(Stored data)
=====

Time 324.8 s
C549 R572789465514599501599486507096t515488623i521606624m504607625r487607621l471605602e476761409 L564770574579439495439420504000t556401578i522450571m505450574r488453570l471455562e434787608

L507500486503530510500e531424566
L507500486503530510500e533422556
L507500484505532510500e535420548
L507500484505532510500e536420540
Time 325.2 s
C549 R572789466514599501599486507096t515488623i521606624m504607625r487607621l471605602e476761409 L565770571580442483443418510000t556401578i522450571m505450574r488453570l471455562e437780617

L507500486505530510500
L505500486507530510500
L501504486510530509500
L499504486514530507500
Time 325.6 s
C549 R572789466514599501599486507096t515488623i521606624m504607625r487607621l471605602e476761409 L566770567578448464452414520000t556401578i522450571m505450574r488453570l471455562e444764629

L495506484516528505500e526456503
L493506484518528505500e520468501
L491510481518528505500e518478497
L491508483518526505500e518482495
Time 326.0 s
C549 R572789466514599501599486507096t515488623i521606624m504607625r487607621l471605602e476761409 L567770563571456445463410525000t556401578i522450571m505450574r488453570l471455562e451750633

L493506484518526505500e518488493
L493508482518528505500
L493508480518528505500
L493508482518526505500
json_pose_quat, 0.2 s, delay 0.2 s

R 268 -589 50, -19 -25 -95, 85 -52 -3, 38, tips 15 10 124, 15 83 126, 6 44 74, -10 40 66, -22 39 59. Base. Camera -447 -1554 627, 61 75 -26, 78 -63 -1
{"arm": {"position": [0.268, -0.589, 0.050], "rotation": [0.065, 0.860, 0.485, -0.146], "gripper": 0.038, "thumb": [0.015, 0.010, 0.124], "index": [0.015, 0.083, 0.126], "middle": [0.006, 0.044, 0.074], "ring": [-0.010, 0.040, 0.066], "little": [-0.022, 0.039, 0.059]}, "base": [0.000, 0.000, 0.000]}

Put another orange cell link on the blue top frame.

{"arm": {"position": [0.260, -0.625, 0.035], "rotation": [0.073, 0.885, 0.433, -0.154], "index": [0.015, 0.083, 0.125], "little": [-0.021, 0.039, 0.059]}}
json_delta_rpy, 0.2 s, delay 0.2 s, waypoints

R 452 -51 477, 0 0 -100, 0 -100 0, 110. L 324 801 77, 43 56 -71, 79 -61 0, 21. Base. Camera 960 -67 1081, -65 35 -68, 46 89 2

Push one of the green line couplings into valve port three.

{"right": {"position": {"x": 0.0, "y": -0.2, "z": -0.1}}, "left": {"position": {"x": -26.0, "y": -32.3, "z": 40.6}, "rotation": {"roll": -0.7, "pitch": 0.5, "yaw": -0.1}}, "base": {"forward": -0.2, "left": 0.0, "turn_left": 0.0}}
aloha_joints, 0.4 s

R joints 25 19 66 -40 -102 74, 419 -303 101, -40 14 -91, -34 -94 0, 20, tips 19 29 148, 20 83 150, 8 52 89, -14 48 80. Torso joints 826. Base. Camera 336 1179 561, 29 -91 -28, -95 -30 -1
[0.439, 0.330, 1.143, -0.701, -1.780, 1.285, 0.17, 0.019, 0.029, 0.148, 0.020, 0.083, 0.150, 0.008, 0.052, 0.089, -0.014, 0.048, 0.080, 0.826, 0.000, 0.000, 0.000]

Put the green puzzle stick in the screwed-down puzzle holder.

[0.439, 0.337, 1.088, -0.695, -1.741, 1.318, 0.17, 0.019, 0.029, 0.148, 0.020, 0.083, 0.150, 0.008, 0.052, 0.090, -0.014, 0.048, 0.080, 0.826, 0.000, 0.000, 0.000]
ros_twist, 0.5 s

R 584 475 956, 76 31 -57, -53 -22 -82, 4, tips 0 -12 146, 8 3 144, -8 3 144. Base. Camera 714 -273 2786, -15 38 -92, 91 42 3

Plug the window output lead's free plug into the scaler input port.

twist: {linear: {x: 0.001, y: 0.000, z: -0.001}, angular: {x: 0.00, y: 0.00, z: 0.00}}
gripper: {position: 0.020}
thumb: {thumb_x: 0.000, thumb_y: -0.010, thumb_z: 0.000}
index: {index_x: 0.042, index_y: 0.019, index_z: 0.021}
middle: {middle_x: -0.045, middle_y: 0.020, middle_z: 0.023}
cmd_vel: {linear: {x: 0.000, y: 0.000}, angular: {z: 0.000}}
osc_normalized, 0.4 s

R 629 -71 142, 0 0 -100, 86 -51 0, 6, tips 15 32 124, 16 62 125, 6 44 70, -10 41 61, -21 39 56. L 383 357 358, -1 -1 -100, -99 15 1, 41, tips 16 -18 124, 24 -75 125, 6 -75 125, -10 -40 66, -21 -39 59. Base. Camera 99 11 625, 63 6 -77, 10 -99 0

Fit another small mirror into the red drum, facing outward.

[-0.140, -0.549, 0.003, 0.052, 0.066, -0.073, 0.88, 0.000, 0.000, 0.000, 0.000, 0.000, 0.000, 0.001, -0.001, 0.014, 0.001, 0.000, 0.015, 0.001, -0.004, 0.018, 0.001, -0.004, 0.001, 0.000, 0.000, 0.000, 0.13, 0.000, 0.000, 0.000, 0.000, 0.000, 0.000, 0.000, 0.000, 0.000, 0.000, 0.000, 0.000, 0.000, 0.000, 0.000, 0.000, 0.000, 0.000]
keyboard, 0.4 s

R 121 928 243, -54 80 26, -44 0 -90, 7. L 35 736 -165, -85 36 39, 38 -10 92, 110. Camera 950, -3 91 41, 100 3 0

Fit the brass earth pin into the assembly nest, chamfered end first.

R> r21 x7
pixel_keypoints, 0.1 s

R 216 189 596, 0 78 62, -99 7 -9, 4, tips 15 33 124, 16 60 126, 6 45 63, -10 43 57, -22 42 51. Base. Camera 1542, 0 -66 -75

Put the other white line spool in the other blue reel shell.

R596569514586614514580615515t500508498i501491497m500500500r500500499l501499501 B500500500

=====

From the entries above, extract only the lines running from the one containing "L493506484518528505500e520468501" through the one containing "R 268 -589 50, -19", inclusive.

L493506484518528505500e520468501
L491510481518528505500e518478497
L491508483518526505500e518482495
Time 326.0 s
C549 R572789466514599501599486507096t515488623i521606624m504607625r487607621l471605602e476761409 L567770563571456445463410525000t556401578i522450571m505450574r488453570l471455562e451750633

L493506484518526505500e518488493
L493508482518528505500
L493508480518528505500
L493508482518526505500
json_pose_quat, 0.2 s, delay 0.2 s

R 268 -589 50, -19 -25 -95, 85 -52 -3, 38, tips 15 10 124, 15 83 126, 6 44 74, -10 40 66, -22 39 59. Base. Camera -447 -1554 627, 61 75 -26, 78 -63 -1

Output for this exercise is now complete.